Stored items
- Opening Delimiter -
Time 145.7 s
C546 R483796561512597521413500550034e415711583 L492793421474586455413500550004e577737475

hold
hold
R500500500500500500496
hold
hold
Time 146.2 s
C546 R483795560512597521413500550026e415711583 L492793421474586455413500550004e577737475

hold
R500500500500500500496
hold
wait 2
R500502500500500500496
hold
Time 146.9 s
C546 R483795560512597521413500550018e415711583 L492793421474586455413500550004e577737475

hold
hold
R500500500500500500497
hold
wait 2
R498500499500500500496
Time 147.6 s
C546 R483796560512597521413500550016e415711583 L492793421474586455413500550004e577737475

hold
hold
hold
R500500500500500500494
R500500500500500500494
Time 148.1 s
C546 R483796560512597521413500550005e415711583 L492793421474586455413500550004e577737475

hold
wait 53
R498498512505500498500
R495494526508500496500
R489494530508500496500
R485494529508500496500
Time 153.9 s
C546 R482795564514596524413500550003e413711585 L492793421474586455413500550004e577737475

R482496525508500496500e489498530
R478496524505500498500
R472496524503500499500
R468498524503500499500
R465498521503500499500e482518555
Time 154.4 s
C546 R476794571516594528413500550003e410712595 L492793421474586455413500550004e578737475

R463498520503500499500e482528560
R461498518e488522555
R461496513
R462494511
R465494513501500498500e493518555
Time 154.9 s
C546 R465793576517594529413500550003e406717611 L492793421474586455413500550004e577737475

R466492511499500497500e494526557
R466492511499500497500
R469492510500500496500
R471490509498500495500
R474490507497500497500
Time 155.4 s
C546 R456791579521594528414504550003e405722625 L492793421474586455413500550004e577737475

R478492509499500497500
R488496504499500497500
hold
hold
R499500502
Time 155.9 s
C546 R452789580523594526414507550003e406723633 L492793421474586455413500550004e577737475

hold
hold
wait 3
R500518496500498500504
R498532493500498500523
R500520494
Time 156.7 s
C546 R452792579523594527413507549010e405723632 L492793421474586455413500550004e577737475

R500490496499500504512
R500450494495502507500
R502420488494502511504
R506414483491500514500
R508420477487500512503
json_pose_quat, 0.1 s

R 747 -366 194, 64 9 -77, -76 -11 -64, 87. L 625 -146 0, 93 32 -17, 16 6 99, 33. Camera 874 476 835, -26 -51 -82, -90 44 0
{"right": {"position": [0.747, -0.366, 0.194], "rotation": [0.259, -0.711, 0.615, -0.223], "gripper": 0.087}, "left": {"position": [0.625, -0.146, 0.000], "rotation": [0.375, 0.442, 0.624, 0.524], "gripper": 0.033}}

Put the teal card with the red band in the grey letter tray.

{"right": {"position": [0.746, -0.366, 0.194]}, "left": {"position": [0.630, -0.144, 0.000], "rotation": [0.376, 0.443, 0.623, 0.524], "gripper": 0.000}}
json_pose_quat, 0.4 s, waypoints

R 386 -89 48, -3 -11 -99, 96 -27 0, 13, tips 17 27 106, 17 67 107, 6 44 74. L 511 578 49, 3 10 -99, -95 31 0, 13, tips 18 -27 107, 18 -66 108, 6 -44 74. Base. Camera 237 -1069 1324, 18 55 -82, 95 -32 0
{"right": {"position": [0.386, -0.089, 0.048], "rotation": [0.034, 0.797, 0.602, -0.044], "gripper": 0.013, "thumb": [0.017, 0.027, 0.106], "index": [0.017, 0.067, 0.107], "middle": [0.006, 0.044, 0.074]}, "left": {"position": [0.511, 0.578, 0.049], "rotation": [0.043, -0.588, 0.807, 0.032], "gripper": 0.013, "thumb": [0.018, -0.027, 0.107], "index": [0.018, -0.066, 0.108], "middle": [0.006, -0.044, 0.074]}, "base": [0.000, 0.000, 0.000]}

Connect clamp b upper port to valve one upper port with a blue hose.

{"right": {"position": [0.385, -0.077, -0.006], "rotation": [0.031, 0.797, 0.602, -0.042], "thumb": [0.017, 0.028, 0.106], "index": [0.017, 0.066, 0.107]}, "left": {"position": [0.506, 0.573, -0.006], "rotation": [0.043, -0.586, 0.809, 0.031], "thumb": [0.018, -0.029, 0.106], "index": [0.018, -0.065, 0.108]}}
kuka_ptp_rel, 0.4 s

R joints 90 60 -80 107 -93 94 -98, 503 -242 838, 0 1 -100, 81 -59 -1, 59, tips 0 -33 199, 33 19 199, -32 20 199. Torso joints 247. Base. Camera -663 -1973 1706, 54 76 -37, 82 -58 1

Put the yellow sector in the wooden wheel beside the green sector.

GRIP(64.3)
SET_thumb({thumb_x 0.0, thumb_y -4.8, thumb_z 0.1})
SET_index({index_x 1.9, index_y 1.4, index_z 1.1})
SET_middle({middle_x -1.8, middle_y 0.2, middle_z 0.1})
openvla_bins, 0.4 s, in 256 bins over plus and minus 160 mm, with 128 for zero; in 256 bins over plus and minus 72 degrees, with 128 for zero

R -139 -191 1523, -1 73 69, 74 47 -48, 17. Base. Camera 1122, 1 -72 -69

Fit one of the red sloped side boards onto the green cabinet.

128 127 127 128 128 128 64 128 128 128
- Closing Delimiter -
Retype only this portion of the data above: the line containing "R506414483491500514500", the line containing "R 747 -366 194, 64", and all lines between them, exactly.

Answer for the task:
R506414483491500514500
R508420477487500512503
json_pose_quat, 0.1 s

R 747 -366 194, 64 9 -77, -76 -11 -64, 87. L 625 -146 0, 93 32 -17, 16 6 99, 33. Camera 874 476 835, -26 -51 -82, -90 44 0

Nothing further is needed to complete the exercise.